Why? Carbohydrates digest more slowly and don't "spike" your blood sugar the way simple sugars do. They also fill you up faster, so you're less likely to overeat, and they give you more vitamins, minerals, and fiber.

  • The goal. Most of what you eat should be healthy carbohydrates. Include whole-grains, fruits, vegetables and low fat milk. Whole grain breads and cereals, brown rice, beans, lentils, potatoes, and corn tortillas are good choices.


  • Shop the perimeter of grocery stores, where you'll find the freshest foods. Avoid temptation in the middle aisles, where canned, boxed, and frozen goods are shelved.
  • Reach for the least-processed version of any food. Try to cut out prepared, pre-mixed foods like stove-top dinners: they're not "helpers" when it comes to diabetes and nerve pain.
  • Have fun trying a new kind of starchy vegetable, like baked yams, oven-roasted carrots, or cooked lentils, instead of white rice or dinner rolls.

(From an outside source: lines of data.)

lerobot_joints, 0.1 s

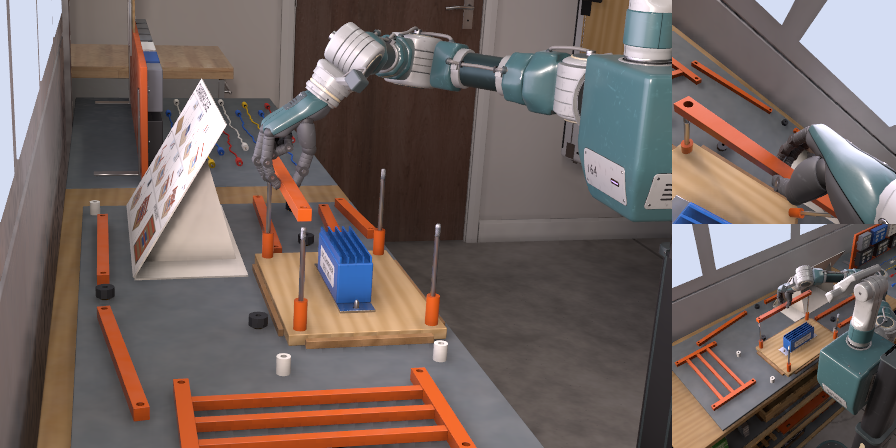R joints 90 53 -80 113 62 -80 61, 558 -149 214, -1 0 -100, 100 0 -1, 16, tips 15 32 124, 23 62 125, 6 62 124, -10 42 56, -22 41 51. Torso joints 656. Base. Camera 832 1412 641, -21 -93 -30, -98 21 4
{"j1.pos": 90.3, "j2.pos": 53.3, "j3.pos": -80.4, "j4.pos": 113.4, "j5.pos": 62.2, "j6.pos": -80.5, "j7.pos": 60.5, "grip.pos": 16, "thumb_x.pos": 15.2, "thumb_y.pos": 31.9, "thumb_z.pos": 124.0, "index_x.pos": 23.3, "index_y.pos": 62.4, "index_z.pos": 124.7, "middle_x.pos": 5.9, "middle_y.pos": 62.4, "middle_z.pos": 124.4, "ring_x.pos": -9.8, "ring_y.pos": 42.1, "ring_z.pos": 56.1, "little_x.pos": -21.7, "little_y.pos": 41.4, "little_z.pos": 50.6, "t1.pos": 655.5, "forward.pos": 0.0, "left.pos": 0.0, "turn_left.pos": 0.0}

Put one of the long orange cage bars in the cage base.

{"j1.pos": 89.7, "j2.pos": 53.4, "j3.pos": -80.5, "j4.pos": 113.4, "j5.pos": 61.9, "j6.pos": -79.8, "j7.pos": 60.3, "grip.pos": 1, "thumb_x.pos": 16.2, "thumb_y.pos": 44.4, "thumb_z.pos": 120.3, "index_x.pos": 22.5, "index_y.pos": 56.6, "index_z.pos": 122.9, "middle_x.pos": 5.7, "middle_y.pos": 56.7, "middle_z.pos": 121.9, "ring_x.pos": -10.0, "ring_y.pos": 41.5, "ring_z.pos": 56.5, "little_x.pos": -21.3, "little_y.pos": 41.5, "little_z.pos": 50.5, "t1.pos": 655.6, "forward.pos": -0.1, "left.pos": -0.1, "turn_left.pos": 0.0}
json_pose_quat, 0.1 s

Tip 4. Forget "Supersizing"

Why? Most people are shocked to realize how small "official" serving sizes are. A serving of carbs? Only 1 slice of whole-grain bread or 1/2 cup of cooked oatmeal. A serving of dry cereal? Only 3/4 of a cup - that's smaller than your average cup of coffee. Meat, fish, or poultry? A mere 3 ounces is a serving - that's about the size of a cassette tape - once it's cooked. Go for that 16-ounce porterhouse and you've just eaten nearly 6 dinners' worth of protein.

The goal. Get in the habit of reading food labels to find out the real portion sizes for the foods you enjoy. And do the math. If you double up on a special treat one day, subtract that from your next day's diet planning.


  • Split entrees or dinner-size salads when you eat out, or have a small salad and appetizer instead of an entree.
  • Keep a good diabetes diet book on hand to find portion sizes for fresh foods like fruits and vegetables.
  • Buy a new set of measuring cups and spoons and keep them out on the counter, so you're more motivated to measure servings.